Looking back in time

The LHC is a time machine. It's designed to look back at the earliest moments of the universe.

During the Big Bang, the amount of energy in a given volume was colossal, but the neighborhood has been going downhill as the universe expanded over time. The LHC attempts to reclaim a tiny bit of that lost glory.

To do so, it moves clumps of protons very fast in two beams that travel both directions around the ring. Today, each proton can reach an energy level of 3.5 tera-electron-volts, so, when two collide from opposite directions at carefully controlled points along the ring, they have a total energy of 7TeV.

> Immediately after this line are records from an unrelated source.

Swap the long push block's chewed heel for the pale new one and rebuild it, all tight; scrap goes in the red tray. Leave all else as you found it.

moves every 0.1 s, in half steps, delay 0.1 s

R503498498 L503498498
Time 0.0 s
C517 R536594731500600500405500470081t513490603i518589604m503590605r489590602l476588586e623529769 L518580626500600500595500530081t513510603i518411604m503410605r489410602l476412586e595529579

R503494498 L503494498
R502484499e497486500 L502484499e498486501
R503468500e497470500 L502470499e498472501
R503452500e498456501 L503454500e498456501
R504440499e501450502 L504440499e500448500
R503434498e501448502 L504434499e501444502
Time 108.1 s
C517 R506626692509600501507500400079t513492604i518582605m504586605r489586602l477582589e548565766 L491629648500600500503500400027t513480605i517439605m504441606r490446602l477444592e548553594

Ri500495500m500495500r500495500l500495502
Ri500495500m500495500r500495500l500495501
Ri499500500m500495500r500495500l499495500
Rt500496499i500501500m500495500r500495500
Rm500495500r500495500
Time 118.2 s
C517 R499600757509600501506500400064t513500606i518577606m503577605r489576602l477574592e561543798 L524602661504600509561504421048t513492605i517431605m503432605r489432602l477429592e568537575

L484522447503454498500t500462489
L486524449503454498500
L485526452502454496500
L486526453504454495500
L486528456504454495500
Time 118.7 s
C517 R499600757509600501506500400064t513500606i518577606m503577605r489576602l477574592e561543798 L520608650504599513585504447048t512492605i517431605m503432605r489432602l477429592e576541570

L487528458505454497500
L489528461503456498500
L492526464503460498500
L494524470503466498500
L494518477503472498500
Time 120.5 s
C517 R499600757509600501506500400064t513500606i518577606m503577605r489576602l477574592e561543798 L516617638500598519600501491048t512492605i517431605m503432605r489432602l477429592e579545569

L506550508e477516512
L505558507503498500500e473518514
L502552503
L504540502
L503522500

When they collide, they make a mess.

Other particles cascade out from the impact, triggering detectors to pour data into computer storage systems. Further data processing lets the researchers reconstruct what happened--particles generated by the collision and more particles produced as short-lived progenitors decay.

With each new generation of particle accelerators, energy levels get closer to the Big Bang's conditions. Initial accelerators were called atom smashers, since they broke atoms into subatomic particles such as protons and neutrons. Now, with more energy on hand, subatomic particles are being smashed into even smaller bits--quarks, for example, three of which make up each proton and neutron, but also a lot more.

Albert de Roeck, who as deputy spokesman  for CMS helps manage the experiment, explains early results.
Albert de Roeck, who as deputy spokesman for CMS helps manage the experiment, explains early results. Stephen Shankland/CNET

Energy levels diminished enough for atomic nuclei to form something like 3 minutes after the Big Bang. Individual protons and neutrons formed earlier--about a thousandth of a second afterward. Earlier accelerators, such as the 1 TeV Tevatron at Fermilab in Illinois, have been able to peer into this regime, and indeed that's where the last of the six varieties of quark, the top quark, was first observed in 1995.

The LHC should be able to peer yet earlier into the history of the universe by operating at yet higher energy--all the way back to the time of the quark-gluon plasma, when the universe was only a trillionth of a second old.

Wait, gluons? OK, this is where the particles start sounding more unfamiliar. Under quantum physics' "standard model," there is a sizable family of elementary particles. They include the six quarks, the lepton group that includes electrons and three varieties of neutrinos, and another group called the bosons.

Bosons include photons--light--and gluons, which effectively bind quarks together into protons and neutrons. Other varieties of bosons, the W and Z, were discovered in 1983 at an LHC predecessor at CERN.

The Higgs boson

But it's the Higgs boson, hypothesized but as yet undetected, that is one of the main reasons the LHC exists. The standard model is fine as far as it goes, but it doesn't explain everything. It's like Newtonian physics: it works well in one regime, where velocities are small, but for objects traveling closer toward the speed of light, Einstein's equations come into play.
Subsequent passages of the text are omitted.